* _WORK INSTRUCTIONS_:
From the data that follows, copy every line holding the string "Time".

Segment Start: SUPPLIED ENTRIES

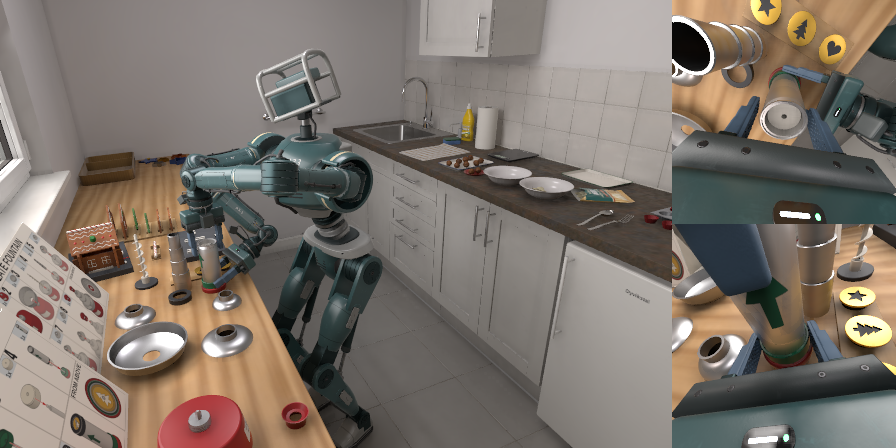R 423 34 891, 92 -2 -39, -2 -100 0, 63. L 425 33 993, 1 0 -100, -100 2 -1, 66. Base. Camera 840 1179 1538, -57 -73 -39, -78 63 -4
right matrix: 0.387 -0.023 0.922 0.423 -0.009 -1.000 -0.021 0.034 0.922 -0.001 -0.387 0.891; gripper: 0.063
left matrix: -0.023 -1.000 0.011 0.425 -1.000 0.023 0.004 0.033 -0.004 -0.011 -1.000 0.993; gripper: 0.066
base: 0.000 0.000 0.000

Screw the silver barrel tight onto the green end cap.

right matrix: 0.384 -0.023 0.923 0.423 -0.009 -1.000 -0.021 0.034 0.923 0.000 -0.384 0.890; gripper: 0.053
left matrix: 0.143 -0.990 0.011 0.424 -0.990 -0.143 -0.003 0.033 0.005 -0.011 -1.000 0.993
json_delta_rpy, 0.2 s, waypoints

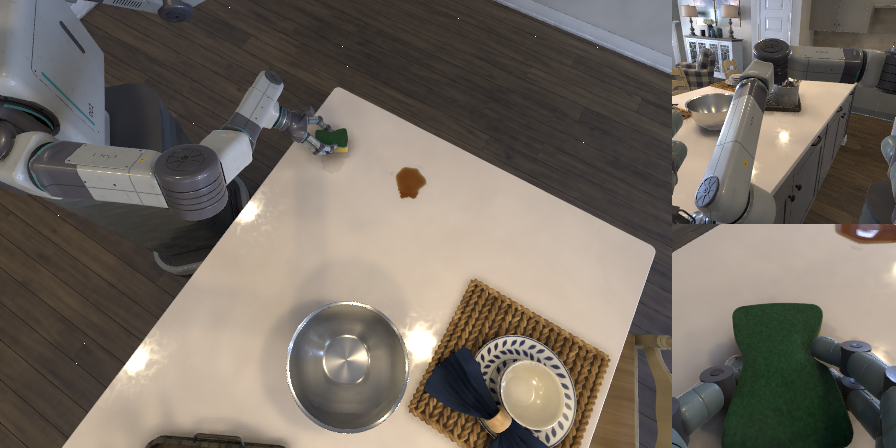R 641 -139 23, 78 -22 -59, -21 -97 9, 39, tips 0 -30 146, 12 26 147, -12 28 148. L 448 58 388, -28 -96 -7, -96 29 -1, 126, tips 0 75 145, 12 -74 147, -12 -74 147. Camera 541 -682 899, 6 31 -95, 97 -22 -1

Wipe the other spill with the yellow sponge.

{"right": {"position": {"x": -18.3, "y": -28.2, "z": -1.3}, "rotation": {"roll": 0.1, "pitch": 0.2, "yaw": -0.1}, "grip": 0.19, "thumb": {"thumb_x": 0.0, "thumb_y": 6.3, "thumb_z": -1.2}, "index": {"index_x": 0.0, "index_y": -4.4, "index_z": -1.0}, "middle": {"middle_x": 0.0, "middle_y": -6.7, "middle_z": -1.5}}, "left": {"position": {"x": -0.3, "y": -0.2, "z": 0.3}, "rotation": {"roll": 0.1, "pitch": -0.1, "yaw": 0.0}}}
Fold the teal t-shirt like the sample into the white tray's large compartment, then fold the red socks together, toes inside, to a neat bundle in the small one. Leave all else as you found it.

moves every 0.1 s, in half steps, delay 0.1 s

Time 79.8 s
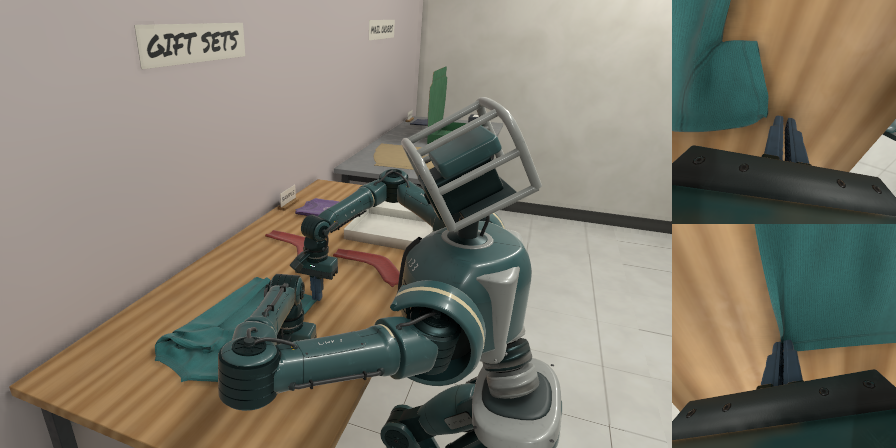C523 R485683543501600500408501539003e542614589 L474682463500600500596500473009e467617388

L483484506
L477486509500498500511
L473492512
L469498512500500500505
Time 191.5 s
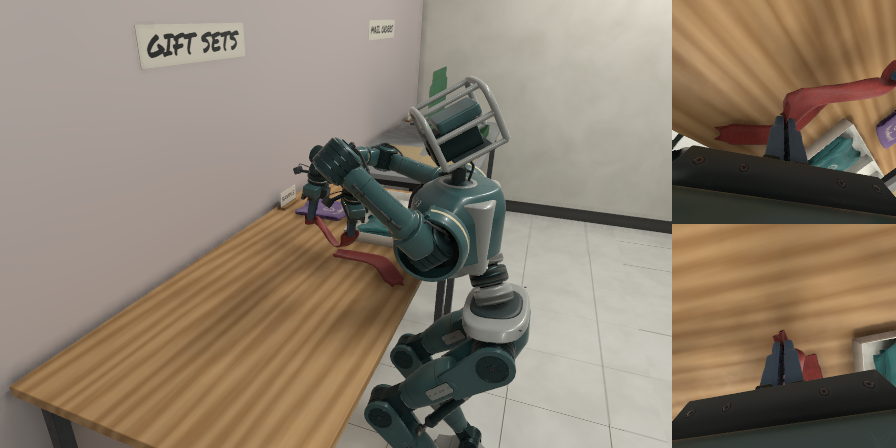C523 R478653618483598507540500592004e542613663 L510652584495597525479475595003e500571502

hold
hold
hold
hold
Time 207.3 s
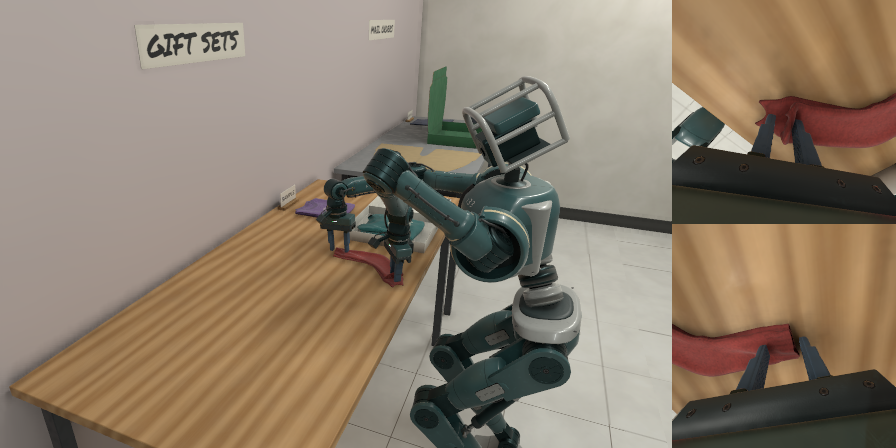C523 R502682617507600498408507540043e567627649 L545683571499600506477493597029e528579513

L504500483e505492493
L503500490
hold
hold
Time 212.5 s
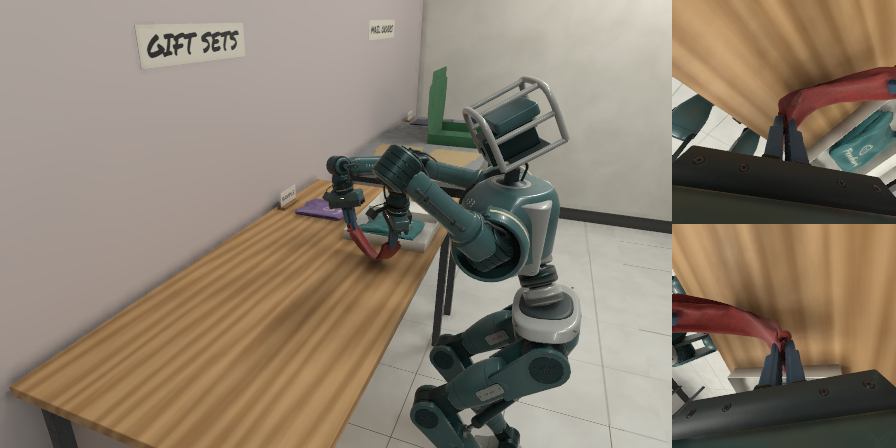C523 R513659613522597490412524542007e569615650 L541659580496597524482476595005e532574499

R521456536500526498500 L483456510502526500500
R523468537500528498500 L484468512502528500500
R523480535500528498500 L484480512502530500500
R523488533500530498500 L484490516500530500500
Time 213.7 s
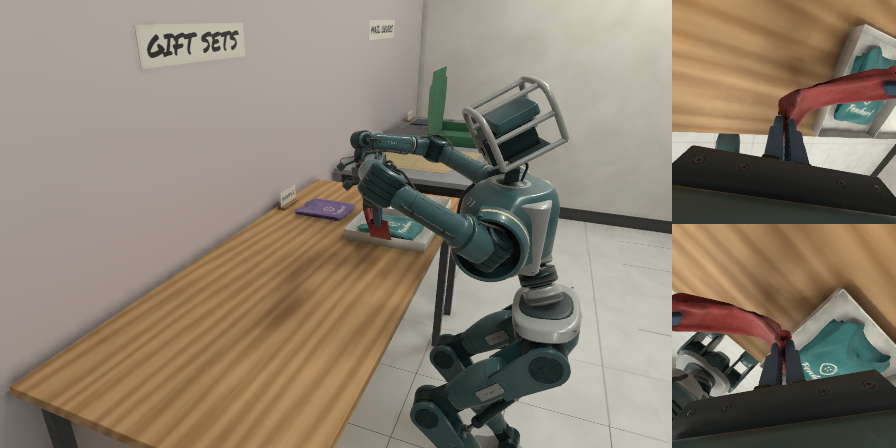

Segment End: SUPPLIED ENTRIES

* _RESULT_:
Time 79.8 s
Time 191.5 s
Time 207.3 s
Time 212.5 s
Time 213.7 s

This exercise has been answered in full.